Para Juan Pedro Díaz Armendáriz, director general comercial de Prensa Ibérica, «los contenidos son la manera sostenible de hacer que la publicidad sea lo más eficaz posible porque conecta la sensibilidad de los clientes con la de los consumidores». Por este motivo, los contenidos comerciales se consumen de una forma mucho más efusiva. Además, el branded content permite ampliar el mensaje de un cliente, comunicar en su totalidad la estrategia como empresa, amén de que para ciertos casos se trata de una fórmula particularmente efectiva cuando las empresas tienen claro su público objetivo, los valores de su marca, sus indicadores de negocio a corto y largo plazo, y las tendencias del mercado. Pero si no es así, «nosotros les ayudamos», apunta Juan Pedro Díaz Armendáriz.

El branded content puede ser muy eficaz para la construcción de la marca y para comunicar iniciativas de Responsabilidad Social Corporativa (RSC), ya que permite contar historias que humanizan a la empresa y muestran su compromiso con causas sociales, ambientales o culturales. Estas historias suelen generar una conexión más profunda con la audiencia. Mediante un contenido bien elaborado se aumenta la transparencia y, por ende, la confianza del público en la marca.

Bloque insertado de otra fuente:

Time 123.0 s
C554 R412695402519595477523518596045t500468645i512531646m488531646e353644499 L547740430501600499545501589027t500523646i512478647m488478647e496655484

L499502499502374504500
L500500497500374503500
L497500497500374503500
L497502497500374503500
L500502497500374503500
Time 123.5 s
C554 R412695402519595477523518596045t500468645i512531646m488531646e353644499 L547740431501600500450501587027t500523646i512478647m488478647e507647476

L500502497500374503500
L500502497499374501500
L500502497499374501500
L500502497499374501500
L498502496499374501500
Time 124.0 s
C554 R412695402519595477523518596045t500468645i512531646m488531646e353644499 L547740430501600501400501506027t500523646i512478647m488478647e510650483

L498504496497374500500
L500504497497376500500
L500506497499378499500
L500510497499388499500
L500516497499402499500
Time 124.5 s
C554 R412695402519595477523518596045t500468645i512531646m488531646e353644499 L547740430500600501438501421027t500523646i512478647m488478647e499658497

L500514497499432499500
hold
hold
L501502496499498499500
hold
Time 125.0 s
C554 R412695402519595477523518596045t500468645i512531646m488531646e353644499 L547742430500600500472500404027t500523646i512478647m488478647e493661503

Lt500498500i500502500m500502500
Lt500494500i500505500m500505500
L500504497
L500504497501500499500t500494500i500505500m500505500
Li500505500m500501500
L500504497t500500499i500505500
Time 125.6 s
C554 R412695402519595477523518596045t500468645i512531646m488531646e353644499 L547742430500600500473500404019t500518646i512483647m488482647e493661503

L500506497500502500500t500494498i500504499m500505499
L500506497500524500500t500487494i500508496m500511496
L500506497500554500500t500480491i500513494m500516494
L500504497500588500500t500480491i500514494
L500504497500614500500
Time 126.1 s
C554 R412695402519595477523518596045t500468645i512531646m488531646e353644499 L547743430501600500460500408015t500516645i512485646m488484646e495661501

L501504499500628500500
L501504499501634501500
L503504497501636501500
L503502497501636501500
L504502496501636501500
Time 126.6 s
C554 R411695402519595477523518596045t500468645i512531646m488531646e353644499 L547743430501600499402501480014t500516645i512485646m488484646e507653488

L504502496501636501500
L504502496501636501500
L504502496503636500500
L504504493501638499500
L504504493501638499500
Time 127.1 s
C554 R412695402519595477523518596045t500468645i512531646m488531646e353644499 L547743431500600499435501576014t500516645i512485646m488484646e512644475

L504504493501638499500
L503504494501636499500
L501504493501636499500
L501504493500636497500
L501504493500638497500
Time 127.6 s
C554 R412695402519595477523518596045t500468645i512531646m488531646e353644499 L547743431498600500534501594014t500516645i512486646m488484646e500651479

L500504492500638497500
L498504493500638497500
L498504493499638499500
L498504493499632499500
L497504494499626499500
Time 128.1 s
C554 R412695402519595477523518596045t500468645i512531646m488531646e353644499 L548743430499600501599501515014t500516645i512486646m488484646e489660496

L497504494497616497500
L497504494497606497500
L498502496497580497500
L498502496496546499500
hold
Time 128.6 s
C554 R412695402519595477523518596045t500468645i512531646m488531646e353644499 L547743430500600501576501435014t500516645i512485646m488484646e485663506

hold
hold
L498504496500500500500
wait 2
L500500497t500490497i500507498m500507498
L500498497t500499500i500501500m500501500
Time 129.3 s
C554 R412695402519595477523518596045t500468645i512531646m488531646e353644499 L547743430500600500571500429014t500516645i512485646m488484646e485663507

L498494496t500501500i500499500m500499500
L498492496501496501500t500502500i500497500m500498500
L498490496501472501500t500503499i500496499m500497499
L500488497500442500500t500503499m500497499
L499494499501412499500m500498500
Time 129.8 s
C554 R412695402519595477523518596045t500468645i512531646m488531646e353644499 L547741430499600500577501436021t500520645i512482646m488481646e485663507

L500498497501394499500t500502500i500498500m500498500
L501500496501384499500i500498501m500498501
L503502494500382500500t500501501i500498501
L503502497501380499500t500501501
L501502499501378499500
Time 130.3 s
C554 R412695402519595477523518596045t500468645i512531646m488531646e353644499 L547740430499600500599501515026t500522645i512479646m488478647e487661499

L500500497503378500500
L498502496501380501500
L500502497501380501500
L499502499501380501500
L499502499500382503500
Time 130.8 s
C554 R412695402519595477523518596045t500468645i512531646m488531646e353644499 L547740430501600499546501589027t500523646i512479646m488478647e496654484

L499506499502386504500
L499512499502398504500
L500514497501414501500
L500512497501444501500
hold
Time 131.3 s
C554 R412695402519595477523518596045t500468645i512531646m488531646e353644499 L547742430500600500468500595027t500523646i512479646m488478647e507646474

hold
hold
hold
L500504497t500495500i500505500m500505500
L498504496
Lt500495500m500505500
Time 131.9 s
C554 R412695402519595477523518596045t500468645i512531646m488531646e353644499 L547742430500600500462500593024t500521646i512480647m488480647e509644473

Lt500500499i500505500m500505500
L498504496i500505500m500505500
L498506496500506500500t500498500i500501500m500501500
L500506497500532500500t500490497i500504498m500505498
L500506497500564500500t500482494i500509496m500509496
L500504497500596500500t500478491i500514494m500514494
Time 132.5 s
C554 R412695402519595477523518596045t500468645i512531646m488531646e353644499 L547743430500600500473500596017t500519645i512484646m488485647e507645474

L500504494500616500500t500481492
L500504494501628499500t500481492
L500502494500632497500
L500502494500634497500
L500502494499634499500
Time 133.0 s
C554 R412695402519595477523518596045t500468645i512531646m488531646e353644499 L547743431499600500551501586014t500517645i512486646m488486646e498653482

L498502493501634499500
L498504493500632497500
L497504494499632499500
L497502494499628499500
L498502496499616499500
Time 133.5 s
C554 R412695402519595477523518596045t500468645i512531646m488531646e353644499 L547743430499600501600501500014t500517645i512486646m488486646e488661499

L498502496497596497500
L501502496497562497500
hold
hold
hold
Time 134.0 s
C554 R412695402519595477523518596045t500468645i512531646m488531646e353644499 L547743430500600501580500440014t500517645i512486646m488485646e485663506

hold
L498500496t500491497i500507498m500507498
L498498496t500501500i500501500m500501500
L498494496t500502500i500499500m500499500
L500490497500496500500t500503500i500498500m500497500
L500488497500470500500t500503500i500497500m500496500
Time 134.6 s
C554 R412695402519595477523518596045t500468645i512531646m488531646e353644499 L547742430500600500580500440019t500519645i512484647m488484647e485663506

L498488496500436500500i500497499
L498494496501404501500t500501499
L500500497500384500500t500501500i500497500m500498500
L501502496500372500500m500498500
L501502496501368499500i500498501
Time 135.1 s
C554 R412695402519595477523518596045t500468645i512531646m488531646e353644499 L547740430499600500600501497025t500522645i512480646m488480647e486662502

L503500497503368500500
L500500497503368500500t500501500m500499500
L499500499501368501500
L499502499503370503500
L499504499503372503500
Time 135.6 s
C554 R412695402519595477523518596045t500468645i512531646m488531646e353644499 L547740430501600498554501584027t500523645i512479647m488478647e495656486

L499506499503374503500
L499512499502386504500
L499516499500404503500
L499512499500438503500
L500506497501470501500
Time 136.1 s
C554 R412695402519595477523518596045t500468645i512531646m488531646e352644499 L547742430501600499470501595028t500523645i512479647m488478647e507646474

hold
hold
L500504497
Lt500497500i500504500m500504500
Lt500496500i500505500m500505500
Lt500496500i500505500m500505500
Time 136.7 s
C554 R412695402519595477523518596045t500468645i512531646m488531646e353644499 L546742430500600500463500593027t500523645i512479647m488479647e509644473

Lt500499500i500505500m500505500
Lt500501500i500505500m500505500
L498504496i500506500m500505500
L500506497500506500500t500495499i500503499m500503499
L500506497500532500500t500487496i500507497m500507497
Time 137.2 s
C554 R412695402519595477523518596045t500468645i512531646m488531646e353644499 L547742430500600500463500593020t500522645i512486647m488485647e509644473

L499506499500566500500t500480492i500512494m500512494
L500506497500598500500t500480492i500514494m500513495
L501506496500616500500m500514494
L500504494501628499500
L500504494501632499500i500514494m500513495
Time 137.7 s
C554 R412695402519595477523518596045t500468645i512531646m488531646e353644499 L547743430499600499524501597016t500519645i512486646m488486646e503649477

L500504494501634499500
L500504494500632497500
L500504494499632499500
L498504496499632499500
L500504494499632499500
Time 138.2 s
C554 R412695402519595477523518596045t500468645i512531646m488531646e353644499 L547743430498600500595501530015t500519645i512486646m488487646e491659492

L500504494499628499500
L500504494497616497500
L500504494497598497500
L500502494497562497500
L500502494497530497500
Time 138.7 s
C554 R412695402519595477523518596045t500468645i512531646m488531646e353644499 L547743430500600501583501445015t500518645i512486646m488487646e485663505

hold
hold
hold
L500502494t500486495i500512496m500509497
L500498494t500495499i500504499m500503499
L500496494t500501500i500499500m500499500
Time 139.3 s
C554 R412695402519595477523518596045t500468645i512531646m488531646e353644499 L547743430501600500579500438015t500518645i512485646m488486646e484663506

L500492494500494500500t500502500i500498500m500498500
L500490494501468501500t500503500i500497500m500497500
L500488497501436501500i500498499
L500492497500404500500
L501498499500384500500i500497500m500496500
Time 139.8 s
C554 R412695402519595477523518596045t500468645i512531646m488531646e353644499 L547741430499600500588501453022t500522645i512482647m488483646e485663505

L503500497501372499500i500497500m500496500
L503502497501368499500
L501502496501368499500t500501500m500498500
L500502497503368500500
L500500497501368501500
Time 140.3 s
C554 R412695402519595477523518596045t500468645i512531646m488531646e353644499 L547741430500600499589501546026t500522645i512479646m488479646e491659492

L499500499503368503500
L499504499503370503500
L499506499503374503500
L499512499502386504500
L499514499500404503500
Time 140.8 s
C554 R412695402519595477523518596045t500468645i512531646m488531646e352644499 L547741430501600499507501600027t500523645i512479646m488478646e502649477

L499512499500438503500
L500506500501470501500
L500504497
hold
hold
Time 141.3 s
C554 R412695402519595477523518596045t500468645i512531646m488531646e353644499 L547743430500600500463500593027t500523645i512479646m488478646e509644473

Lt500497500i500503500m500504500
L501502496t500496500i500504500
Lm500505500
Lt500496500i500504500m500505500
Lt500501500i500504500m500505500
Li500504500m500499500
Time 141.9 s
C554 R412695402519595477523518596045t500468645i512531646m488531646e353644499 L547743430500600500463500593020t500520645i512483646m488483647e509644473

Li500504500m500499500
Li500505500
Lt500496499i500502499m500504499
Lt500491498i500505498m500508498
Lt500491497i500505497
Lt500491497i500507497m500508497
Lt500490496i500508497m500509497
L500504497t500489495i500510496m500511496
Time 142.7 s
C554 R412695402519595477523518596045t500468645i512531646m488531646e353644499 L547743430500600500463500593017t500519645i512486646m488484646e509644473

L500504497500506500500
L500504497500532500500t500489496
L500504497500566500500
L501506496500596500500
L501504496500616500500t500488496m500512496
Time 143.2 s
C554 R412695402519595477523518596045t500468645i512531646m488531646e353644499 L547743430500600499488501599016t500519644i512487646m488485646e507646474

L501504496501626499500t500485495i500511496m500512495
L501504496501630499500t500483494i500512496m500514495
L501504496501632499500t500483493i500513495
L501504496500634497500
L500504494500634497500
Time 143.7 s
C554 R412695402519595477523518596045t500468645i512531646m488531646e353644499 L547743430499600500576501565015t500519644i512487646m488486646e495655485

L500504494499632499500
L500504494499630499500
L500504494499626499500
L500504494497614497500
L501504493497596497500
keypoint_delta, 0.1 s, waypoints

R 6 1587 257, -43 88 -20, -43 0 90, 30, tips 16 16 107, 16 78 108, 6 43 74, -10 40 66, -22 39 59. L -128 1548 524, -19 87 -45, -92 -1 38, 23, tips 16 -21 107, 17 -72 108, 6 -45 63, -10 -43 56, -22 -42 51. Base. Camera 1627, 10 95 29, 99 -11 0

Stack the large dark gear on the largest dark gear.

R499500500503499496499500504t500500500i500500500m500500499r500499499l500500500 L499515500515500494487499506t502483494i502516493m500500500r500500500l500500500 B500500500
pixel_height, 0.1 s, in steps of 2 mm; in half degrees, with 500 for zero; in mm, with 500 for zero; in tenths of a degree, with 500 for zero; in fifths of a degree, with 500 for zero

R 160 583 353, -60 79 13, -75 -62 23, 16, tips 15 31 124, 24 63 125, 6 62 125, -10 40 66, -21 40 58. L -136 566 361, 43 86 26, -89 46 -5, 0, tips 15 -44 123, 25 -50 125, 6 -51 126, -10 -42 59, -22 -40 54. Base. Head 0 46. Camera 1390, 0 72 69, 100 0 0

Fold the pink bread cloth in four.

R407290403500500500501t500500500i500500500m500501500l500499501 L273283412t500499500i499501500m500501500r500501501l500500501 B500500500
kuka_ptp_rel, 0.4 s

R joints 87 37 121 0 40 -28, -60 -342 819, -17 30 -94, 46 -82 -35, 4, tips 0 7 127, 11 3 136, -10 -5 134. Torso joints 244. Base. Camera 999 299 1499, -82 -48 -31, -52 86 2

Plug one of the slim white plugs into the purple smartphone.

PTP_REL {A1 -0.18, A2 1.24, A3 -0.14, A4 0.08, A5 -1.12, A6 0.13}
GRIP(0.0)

Por otra parte, cuando se trata de productos o servicios innovadores o complicados, el branded content puede educar al consumidor sobre cómo estos pueden beneficiarle o mejorar su vida. Pero lo más importante de todo el proceso es encontrar una conexión tierna, y de ahí que haya que generar narrativas y experiencias emotivas asociadas al uso del producto o servicio. Todas estas características hacen que cualquier producto sea objeto de un buen branding. En nuestro caso, hacemos contenidos para nuestras grandes marcas y les sirve para medir los intereses de las audiencias, para aumentar la lealtad de los clientes y aumentar su visibilidad. ¿Y para los pequeños clientes? Exactamente lo mismo: el contenido les permite fomentar un diálogo cercano con esa audiencia, lo que les proporciona poder construir comunidad alrededor de la marca.

Nos preguntamos qué hubiera sido si en lugar de que Popeye fuese un personaje norteamericano, hubiera surgido en la antigua Unión Soviética. Quizás entonces un minero de los Urales llamado Boris debería comer remolacha cocida. Quizás su novia, Olga, sería algo más voluminosa y ambos combatirían el fascismo o el capitalismo con la ayuda de Cocoliso (al que podríamos llamar Пупсик» (Pupsik), que es un término cariñoso para un bebé), y que podría simbolizar la pureza y la promesa de la juventud del socialismo… Sí, nuestro fuerte es crear historias, llevarlas al límite y conectar audiencias. ¿Se apuntan?